From our preliminary experience, we can conclude that the technique has low morbidity, is well tolerated by patients, and has a good effect on obstruction resolution. The main indication for this procedure is suggested as occult rectal prolapse associated with rectocele and perineal descent in patients referred mainly for rectal outlet obstruction. For patients with predominant symptoms of slow transit constipation, the surgical approach may not be as effective. Concerning the age of the patients, the perineal approach is performed under loco-regional anesthesia and seems useful both in elderly and frail patients as well as in young patients. This last consideration seems very important in women in the childbirth age. The use of a perineal approach avoids any dissection close to the reproductive organs, abolishing the risks of adhesion formation and consequent reduction in fertility. Moreover, the use of an abdominal approach (mainly laparoscopic ventral mesh rectopexy (LVR) nowadays) might be relatively contraindicated in patients affected by occult rectal prolapse suffering from outlet obstruction given the risk of an increase in obstructive symptoms. Concerning the efficacy of Delorme’s procedure, a recent publication by Emile et al. (
11) compared the procedure with LVR in patients affected by complete rectal prolapse, where it was concluded that neither procedure had definite superiority in terms of clinical and functional outcomes.

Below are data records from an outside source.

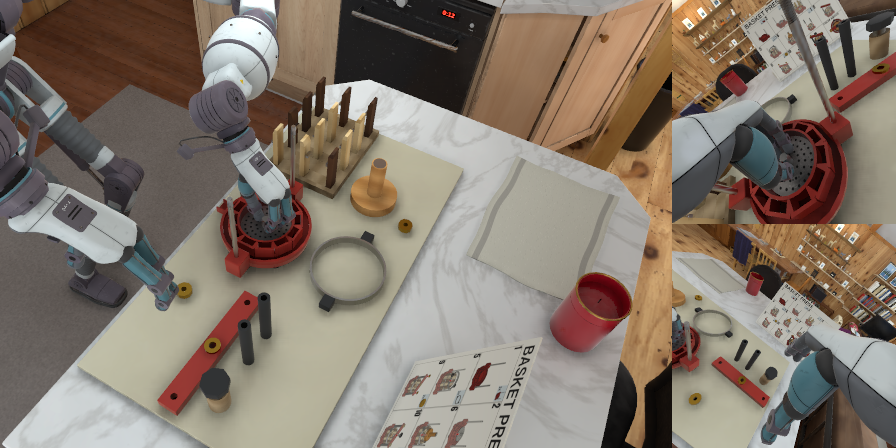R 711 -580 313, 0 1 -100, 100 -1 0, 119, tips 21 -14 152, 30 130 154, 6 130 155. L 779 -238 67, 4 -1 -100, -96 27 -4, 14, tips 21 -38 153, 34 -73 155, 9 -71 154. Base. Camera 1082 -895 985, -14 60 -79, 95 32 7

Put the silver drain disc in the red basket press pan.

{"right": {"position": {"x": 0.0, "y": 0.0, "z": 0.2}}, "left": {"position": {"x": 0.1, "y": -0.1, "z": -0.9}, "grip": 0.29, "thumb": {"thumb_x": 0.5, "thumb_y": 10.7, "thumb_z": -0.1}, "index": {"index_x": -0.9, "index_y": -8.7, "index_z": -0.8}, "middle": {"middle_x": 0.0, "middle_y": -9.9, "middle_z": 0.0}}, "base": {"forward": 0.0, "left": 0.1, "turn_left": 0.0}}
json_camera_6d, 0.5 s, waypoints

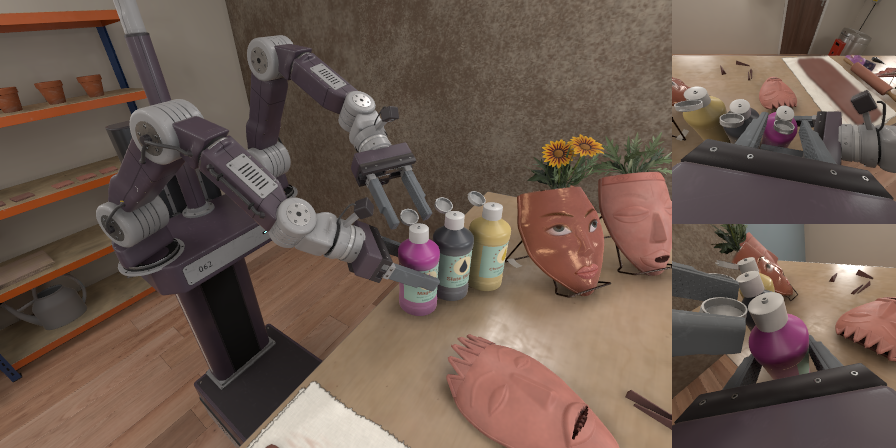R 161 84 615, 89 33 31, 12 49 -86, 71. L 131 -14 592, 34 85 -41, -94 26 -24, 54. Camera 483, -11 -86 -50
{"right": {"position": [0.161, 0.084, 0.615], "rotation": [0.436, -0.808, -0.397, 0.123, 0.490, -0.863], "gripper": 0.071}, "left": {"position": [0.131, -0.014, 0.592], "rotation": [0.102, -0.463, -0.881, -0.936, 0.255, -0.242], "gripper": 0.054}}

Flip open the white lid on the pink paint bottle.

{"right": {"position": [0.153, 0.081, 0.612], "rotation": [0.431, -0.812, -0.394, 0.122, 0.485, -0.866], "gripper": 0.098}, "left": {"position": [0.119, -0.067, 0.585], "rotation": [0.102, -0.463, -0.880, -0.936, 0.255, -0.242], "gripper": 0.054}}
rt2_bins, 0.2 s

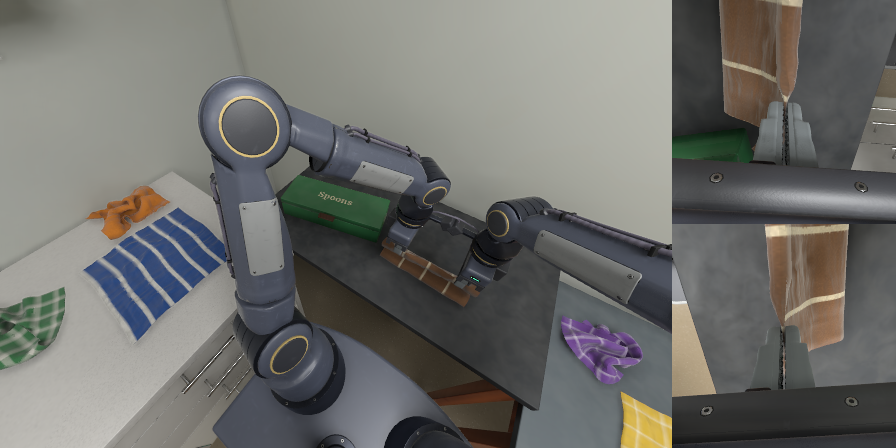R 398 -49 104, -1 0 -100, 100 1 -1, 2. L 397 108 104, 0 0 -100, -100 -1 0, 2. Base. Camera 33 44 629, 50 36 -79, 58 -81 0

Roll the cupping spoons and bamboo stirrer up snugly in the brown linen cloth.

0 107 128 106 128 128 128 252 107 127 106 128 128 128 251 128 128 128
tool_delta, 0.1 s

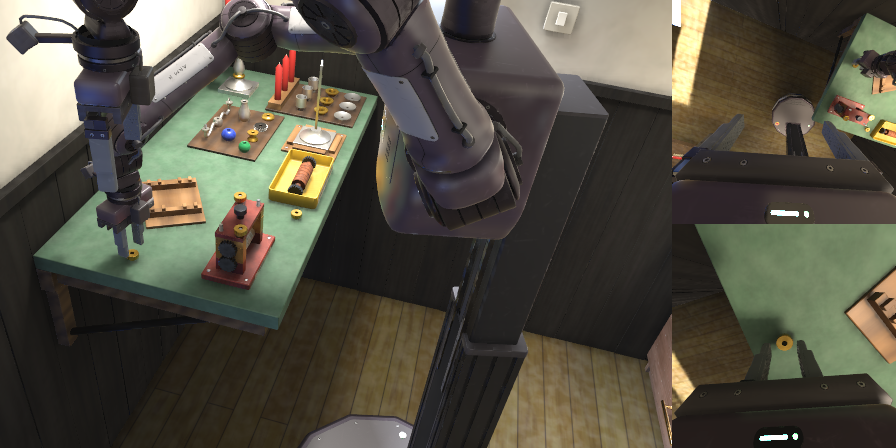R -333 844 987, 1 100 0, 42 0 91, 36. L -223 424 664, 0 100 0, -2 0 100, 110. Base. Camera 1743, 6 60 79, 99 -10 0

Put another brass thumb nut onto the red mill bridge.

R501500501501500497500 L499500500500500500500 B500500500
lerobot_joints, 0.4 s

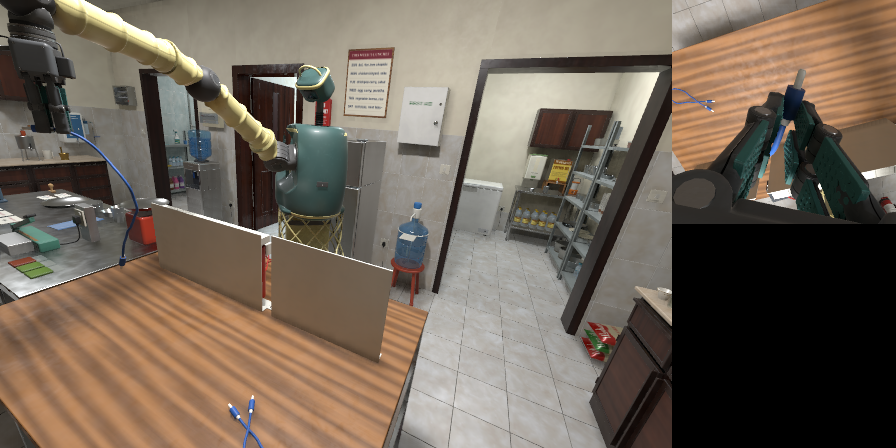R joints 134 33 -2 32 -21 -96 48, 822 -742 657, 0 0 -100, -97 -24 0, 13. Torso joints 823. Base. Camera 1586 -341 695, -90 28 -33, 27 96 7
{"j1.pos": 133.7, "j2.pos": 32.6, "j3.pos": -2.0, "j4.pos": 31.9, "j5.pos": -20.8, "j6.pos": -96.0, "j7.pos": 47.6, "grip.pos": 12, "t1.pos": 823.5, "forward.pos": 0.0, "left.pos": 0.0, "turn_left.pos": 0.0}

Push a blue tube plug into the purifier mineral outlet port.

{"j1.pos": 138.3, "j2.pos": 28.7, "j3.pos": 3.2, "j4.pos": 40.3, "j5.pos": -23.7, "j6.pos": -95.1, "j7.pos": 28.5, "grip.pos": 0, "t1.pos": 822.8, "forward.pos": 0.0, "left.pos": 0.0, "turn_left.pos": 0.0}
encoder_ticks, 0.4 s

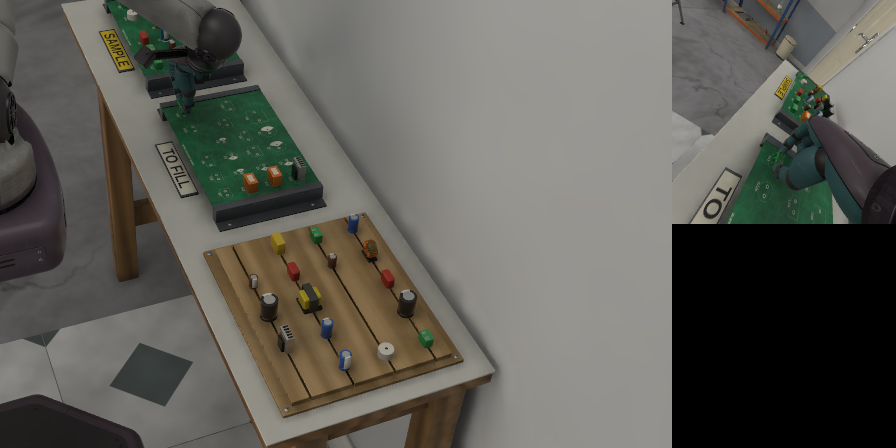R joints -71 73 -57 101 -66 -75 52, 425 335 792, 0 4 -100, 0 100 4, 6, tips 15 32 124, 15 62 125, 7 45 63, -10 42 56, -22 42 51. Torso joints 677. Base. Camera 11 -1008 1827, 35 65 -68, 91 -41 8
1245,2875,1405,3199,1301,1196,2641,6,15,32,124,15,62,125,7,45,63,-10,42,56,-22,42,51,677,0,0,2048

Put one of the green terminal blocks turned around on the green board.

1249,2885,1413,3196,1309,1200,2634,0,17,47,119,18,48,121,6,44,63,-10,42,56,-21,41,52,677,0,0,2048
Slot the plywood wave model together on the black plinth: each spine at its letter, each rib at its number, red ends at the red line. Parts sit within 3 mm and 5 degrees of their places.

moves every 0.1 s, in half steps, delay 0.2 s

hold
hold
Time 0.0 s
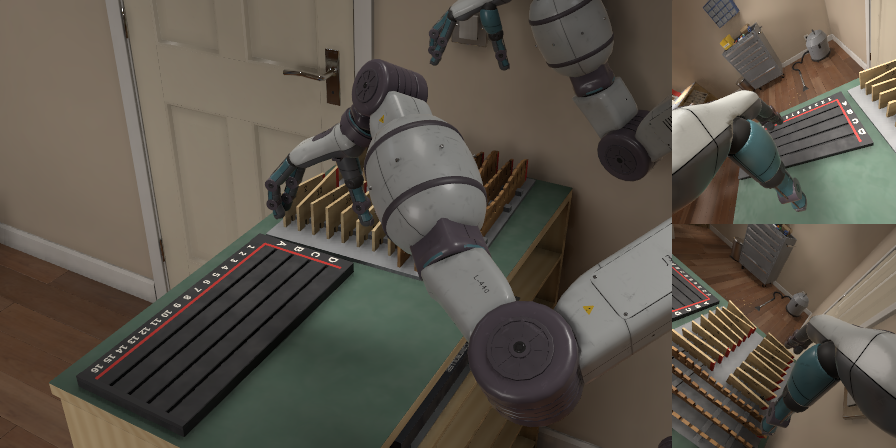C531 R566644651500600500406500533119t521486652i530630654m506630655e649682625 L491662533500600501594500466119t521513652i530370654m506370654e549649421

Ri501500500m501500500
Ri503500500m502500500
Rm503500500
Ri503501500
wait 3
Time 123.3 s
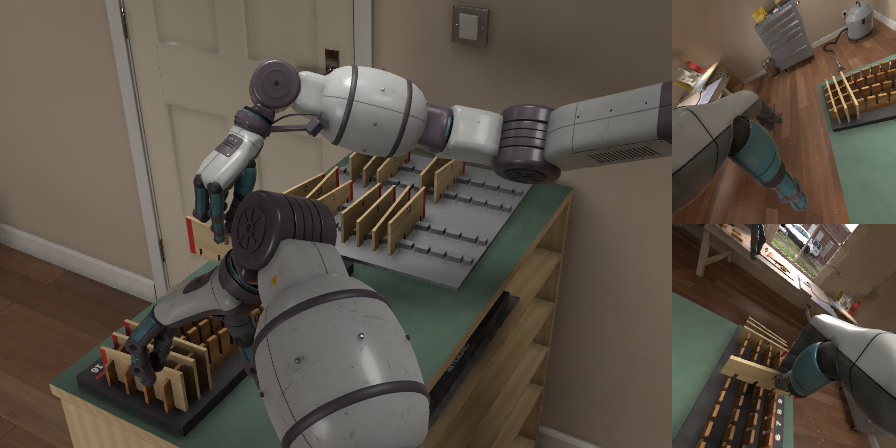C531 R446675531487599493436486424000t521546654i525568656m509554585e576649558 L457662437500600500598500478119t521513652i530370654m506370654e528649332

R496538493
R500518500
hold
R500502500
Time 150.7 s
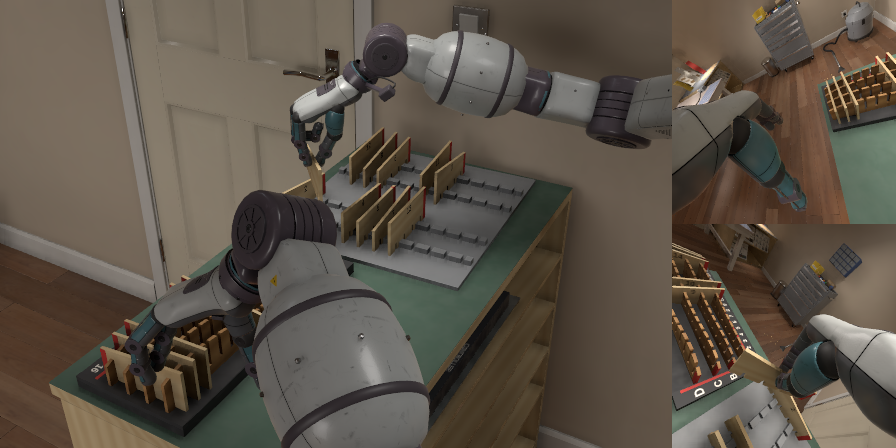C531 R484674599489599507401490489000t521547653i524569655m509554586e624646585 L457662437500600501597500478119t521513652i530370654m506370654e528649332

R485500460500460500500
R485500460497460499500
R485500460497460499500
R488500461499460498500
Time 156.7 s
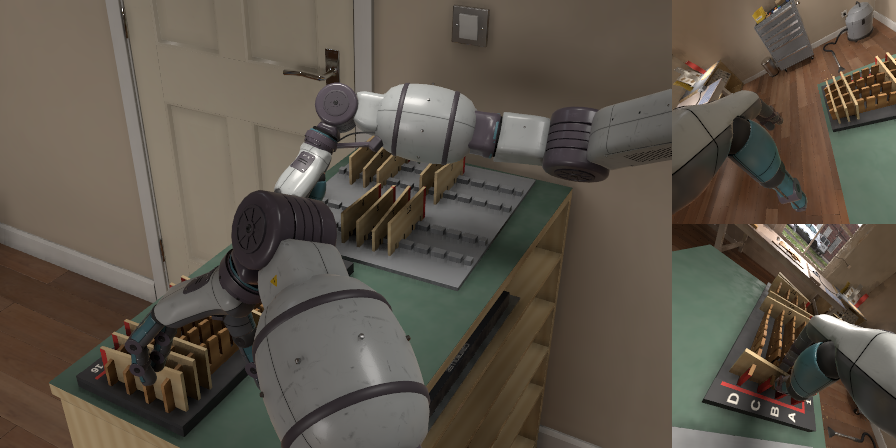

In the present study, bias is mainly related to the small number of patients and the short-term follow-up. More patients and longer follow-up are needed to be able to draw stronger conclusions. Our preliminary experience suggests a valid role for rectal mucosa sleeve resection combined with TPS in treating patients affected by occult rectal prolapse and perineal descent. The technique appears to be reproducible and leads to low rates of early and late complications.